Até o momento a mais antiga a que tive acesso, mas sei que devem ter tido anteriores, é a já clássica History of Mathematics, de Carl Boyer, publicada originalmente em 1960. Mas o livro de Thomas Kuhn, analisando já o fenômeno da historiografia científica, é de 1962. Seja como for, podemos datar por volta do século XIX e XX a ênfase na documentação do segundo tipo (categorizado) sobre a produção científica. Antes disso, não é que não houvesse "História", não a disciplina, mas os fatos, nem que não houvesse "Avanço": uma ciência é essencialmente uma tradição passada entre cientista-discípulo, onde o primeiro assume também a face de professor e o segundo a de futuro cientista, e passa adiante os documentos e seu depoimento de acordo com o que seu talento, desejo e recursos foram capazes de abranger.
No estado em que nos encontramos atualmente, estamos influenciados por uma narrativa científica que, me parece, é pouco abrangente. Ela não considera: (i) a sua própria posição filosófica e contextual, portanto (ii) a posição das demais épocas, o que acaba por (iii) gerar um acréscimo crescente de confusão na cultura como um todo. Gostaria de comentar esses três tópicos.

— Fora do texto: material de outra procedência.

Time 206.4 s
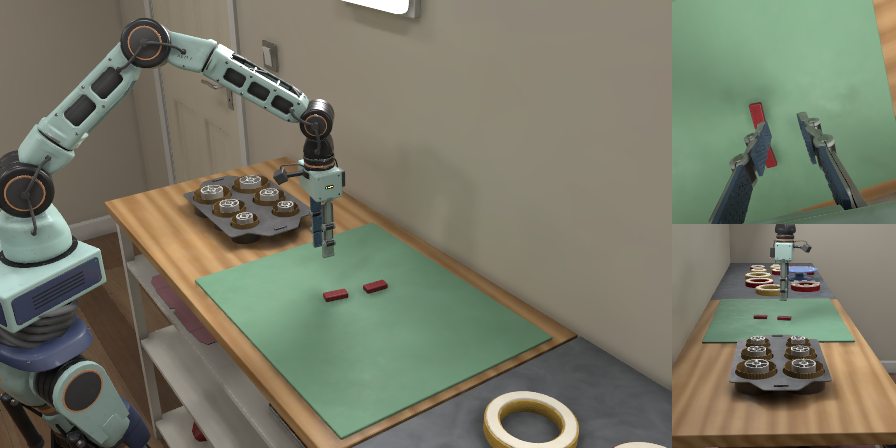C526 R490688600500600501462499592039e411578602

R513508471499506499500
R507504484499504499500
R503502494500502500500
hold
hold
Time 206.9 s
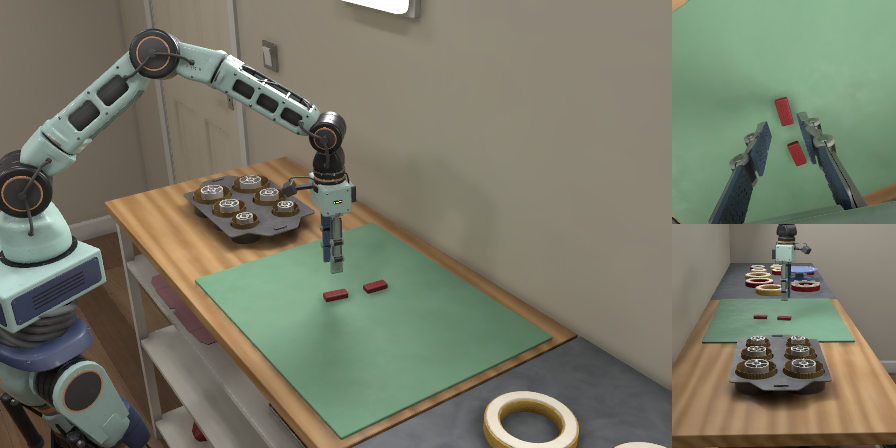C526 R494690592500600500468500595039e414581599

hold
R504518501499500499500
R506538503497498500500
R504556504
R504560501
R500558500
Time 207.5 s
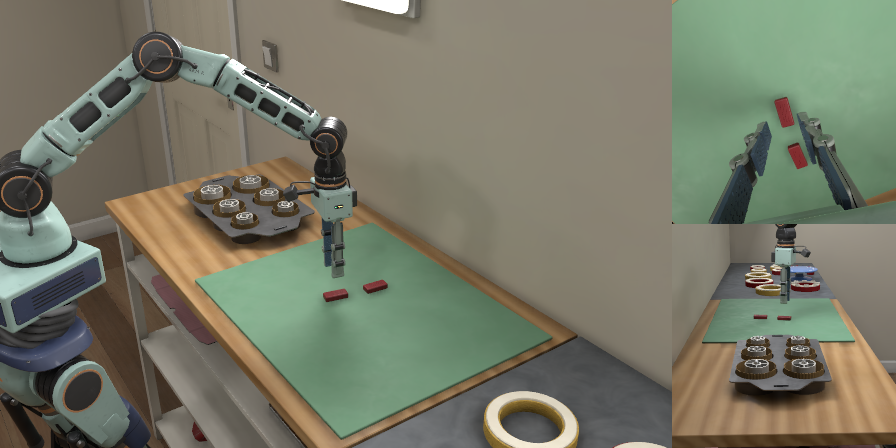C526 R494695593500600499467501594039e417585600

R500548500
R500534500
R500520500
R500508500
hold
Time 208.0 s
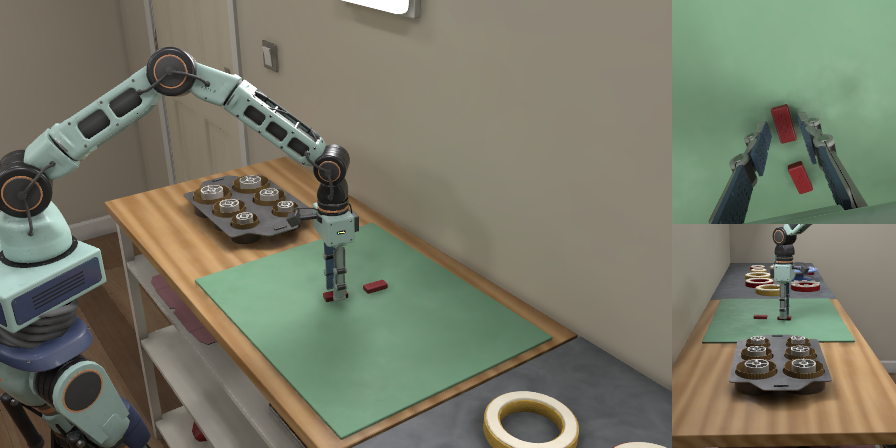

Tomarei de inspiração a História da Química, do brasileiro Juergen Heinrich Maar, que muito me agrada, porque sua perspectiva é externalista, isto é, ele tenta contar a história da química não apenas para químicos, mas para a cultura em geral, montando pontes entre várias áreas. Seu comentário abarca desde os pré-socráticos até os alquimistas, até a narrativa de Goethe sobre Fausto, e logo no começo do livro vemos um soneto de sua autoria, aliás, muito bom. Sendo o Maar um químico acadêmico de profissão, sua postura é a de um estudioso da cultura, o que é raro nos dias de hoje - e dir-se-ia dispensável. Afinal, para praticar uma ciência não é preciso saber, a princípio, nada além dela própria, como também seria estranho exigir de um pintor que soubesse Física de Materiais ou de um cordelista que, para dominar sua arte, estudasse pintura. Mas também é inegável, como o depoimento de Heisenberg ilustra em "A parte e o todo", que uma compreensão para além da sua área específica abre insights mais abrangentes e mais gerais, capazes de renovar a área em que se está. De modo geral, um livro renovador não é publicado (só) na Academia como um artigo ou paper, mas sim como livro, e exposto ao público em geral, isto é, é publicado para a cultura. Isso implica implicitamente uma maior abrangência. Mas a produção contemporânea tem uma ênfase excessiva na visão míope, focalizada apenas nas disciplinas, o que, por sua vez, embota a produção e torna-a, muitas vezes, repetitiva, a aplicação dos mesmos princípios a um novo caso A, B, C, D, da qual a mesma conclusão é extraída.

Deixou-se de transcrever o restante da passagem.